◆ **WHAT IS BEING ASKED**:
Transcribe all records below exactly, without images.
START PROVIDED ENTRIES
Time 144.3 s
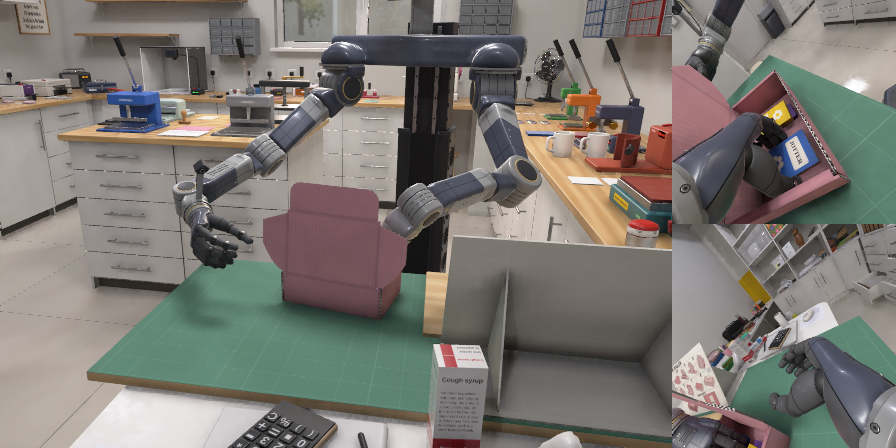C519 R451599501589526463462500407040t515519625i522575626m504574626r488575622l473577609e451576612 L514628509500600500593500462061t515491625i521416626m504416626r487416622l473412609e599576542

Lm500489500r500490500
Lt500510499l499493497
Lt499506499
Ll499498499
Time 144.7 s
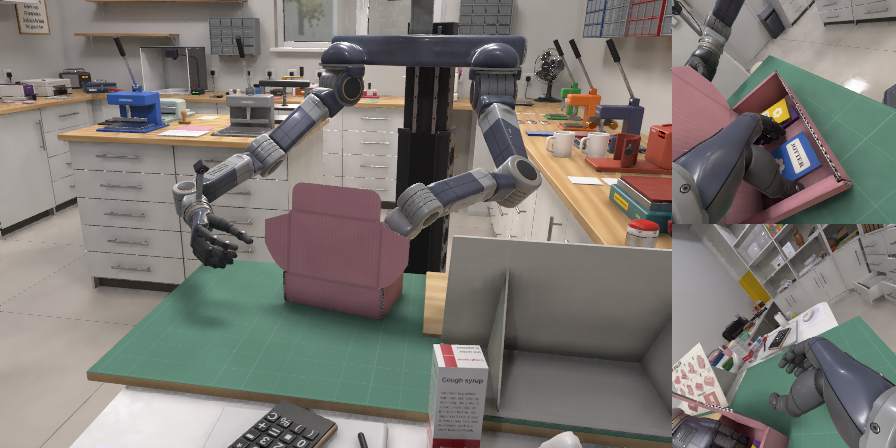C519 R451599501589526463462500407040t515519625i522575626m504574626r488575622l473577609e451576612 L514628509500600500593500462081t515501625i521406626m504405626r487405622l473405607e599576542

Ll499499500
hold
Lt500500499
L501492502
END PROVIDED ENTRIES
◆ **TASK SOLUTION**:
Time 144.3 s
C519 R451599501589526463462500407040t515519625i522575626m504574626r488575622l473577609e451576612 L514628509500600500593500462061t515491625i521416626m504416626r487416622l473412609e599576542

Lm500489500r500490500
Lt500510499l499493497
Lt499506499
Ll499498499
Time 144.7 s
C519 R451599501589526463462500407040t515519625i522575626m504574626r488575622l473577609e451576612 L514628509500600500593500462081t515501625i521406626m504405626r487405622l473405607e599576542

Ll499499500
hold
Lt500500499
L501492502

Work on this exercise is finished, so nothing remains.